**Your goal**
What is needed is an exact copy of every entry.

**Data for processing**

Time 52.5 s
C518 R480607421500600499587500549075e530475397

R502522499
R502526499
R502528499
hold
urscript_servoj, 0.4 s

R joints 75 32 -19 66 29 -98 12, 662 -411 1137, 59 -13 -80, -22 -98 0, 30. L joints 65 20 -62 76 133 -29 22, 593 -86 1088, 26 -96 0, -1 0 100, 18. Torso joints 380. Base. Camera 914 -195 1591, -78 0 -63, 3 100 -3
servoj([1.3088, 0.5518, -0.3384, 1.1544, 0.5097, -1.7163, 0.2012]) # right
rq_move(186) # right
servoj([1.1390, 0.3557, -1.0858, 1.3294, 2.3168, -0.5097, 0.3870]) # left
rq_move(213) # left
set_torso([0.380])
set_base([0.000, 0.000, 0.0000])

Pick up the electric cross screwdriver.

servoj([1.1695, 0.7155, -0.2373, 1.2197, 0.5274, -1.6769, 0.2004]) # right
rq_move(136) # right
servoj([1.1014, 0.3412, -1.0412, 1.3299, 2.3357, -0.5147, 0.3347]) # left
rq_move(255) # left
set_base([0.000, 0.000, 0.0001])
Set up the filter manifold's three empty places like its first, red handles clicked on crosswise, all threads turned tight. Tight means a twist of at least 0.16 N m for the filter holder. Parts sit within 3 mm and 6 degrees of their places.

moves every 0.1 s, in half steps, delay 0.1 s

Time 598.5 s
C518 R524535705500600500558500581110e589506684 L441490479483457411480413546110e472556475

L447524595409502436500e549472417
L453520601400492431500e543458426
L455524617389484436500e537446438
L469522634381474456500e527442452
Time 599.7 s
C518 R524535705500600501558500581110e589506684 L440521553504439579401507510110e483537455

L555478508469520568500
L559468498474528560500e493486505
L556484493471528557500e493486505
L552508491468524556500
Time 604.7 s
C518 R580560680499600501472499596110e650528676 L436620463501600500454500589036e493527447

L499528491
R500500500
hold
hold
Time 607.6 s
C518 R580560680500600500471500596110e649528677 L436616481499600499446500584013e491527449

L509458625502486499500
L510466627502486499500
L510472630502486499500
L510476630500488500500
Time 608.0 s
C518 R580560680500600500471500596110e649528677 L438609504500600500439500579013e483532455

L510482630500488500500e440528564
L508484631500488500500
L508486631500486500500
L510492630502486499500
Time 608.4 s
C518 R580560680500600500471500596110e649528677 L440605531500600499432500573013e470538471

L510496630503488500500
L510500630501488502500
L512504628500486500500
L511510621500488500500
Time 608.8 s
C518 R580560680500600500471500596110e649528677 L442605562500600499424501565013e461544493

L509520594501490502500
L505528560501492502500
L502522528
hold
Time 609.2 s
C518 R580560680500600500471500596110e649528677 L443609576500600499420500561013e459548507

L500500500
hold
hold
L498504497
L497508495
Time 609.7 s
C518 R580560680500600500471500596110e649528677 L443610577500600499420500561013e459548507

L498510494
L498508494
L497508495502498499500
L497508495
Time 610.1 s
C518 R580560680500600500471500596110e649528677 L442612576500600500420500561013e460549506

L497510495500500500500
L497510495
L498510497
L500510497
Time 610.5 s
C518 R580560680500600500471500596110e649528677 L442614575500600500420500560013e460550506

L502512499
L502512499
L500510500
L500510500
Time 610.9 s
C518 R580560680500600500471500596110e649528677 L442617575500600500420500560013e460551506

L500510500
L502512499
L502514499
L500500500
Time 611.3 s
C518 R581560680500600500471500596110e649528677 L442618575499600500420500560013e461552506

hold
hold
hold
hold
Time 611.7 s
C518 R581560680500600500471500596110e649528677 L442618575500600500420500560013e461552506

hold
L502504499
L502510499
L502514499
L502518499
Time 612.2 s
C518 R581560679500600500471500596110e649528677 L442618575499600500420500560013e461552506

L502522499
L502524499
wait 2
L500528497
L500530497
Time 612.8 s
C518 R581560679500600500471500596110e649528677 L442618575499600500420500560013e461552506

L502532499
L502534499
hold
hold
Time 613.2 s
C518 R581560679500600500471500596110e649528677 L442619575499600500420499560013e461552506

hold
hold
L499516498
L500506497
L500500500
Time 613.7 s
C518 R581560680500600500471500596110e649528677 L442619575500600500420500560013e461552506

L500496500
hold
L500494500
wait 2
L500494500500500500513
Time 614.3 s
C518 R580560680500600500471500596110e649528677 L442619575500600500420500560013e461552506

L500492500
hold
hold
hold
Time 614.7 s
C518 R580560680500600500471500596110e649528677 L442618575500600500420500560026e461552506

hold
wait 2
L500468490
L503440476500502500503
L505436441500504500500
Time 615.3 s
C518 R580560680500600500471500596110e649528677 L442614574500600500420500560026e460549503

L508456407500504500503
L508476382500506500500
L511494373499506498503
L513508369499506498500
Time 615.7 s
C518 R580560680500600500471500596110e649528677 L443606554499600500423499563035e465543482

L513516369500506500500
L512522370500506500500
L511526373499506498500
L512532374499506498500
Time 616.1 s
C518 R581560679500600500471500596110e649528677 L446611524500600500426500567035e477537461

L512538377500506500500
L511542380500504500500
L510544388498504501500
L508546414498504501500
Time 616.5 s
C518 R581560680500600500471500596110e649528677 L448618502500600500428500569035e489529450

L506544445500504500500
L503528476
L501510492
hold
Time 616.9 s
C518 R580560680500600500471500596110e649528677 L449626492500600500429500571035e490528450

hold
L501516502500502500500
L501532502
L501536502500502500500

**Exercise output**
Time 52.5 s
C518 R480607421500600499587500549075e530475397

R502522499
R502526499
R502528499
hold
urscript_servoj, 0.4 s

R joints 75 32 -19 66 29 -98 12, 662 -411 1137, 59 -13 -80, -22 -98 0, 30. L joints 65 20 -62 76 133 -29 22, 593 -86 1088, 26 -96 0, -1 0 100, 18. Torso joints 380. Base. Camera 914 -195 1591, -78 0 -63, 3 100 -3
servoj([1.3088, 0.5518, -0.3384, 1.1544, 0.5097, -1.7163, 0.2012]) # right
rq_move(186) # right
servoj([1.1390, 0.3557, -1.0858, 1.3294, 2.3168, -0.5097, 0.3870]) # left
rq_move(213) # left
set_torso([0.380])
set_base([0.000, 0.000, 0.0000])

Pick up the electric cross screwdriver.

servoj([1.1695, 0.7155, -0.2373, 1.2197, 0.5274, -1.6769, 0.2004]) # right
rq_move(136) # right
servoj([1.1014, 0.3412, -1.0412, 1.3299, 2.3357, -0.5147, 0.3347]) # left
rq_move(255) # left
set_base([0.000, 0.000, 0.0001])
Set up the filter manifold's three empty places like its first, red handles clicked on crosswise, all threads turned tight. Tight means a twist of at least 0.16 N m for the filter holder. Parts sit within 3 mm and 6 degrees of their places.

moves every 0.1 s, in half steps, delay 0.1 s

Time 598.5 s
C518 R524535705500600500558500581110e589506684 L441490479483457411480413546110e472556475

L447524595409502436500e549472417
L453520601400492431500e543458426
L455524617389484436500e537446438
L469522634381474456500e527442452
Time 599.7 s
C518 R524535705500600501558500581110e589506684 L440521553504439579401507510110e483537455

L555478508469520568500
L559468498474528560500e493486505
L556484493471528557500e493486505
L552508491468524556500
Time 604.7 s
C518 R580560680499600501472499596110e650528676 L436620463501600500454500589036e493527447

L499528491
R500500500
hold
hold
Time 607.6 s
C518 R580560680500600500471500596110e649528677 L436616481499600499446500584013e491527449

L509458625502486499500
L510466627502486499500
L510472630502486499500
L510476630500488500500
Time 608.0 s
C518 R580560680500600500471500596110e649528677 L438609504500600500439500579013e483532455

L510482630500488500500e440528564
L508484631500488500500
L508486631500486500500
L510492630502486499500
Time 608.4 s
C518 R580560680500600500471500596110e649528677 L440605531500600499432500573013e470538471

L510496630503488500500
L510500630501488502500
L512504628500486500500
L511510621500488500500
Time 608.8 s
C518 R580560680500600500471500596110e649528677 L442605562500600499424501565013e461544493

L509520594501490502500
L505528560501492502500
L502522528
hold
Time 609.2 s
C518 R580560680500600500471500596110e649528677 L443609576500600499420500561013e459548507

L500500500
hold
hold
L498504497
L497508495
Time 609.7 s
C518 R580560680500600500471500596110e649528677 L443610577500600499420500561013e459548507

L498510494
L498508494
L497508495502498499500
L497508495
Time 610.1 s
C518 R580560680500600500471500596110e649528677 L442612576500600500420500561013e460549506

L497510495500500500500
L497510495
L498510497
L500510497
Time 610.5 s
C518 R580560680500600500471500596110e649528677 L442614575500600500420500560013e460550506

L502512499
L502512499
L500510500
L500510500
Time 610.9 s
C518 R580560680500600500471500596110e649528677 L442617575500600500420500560013e460551506

L500510500
L502512499
L502514499
L500500500
Time 611.3 s
C518 R581560680500600500471500596110e649528677 L442618575499600500420500560013e461552506

hold
hold
hold
hold
Time 611.7 s
C518 R581560680500600500471500596110e649528677 L442618575500600500420500560013e461552506

hold
L502504499
L502510499
L502514499
L502518499
Time 612.2 s
C518 R581560679500600500471500596110e649528677 L442618575499600500420500560013e461552506

L502522499
L502524499
wait 2
L500528497
L500530497
Time 612.8 s
C518 R581560679500600500471500596110e649528677 L442618575499600500420500560013e461552506

L502532499
L502534499
hold
hold
Time 613.2 s
C518 R581560679500600500471500596110e649528677 L442619575499600500420499560013e461552506

hold
hold
L499516498
L500506497
L500500500
Time 613.7 s
C518 R581560680500600500471500596110e649528677 L442619575500600500420500560013e461552506

L500496500
hold
L500494500
wait 2
L500494500500500500513
Time 614.3 s
C518 R580560680500600500471500596110e649528677 L442619575500600500420500560013e461552506

L500492500
hold
hold
hold
Time 614.7 s
C518 R580560680500600500471500596110e649528677 L442618575500600500420500560026e461552506

hold
wait 2
L500468490
L503440476500502500503
L505436441500504500500
Time 615.3 s
C518 R580560680500600500471500596110e649528677 L442614574500600500420500560026e460549503

L508456407500504500503
L508476382500506500500
L511494373499506498503
L513508369499506498500
Time 615.7 s
C518 R580560680500600500471500596110e649528677 L443606554499600500423499563035e465543482

L513516369500506500500
L512522370500506500500
L511526373499506498500
L512532374499506498500
Time 616.1 s
C518 R581560679500600500471500596110e649528677 L446611524500600500426500567035e477537461

L512538377500506500500
L511542380500504500500
L510544388498504501500
L508546414498504501500
Time 616.5 s
C518 R581560680500600500471500596110e649528677 L448618502500600500428500569035e489529450

L506544445500504500500
L503528476
L501510492
hold
Time 616.9 s
C518 R580560680500600500471500596110e649528677 L449626492500600500429500571035e490528450

hold
L501516502500502500500
L501532502
L501536502500502500500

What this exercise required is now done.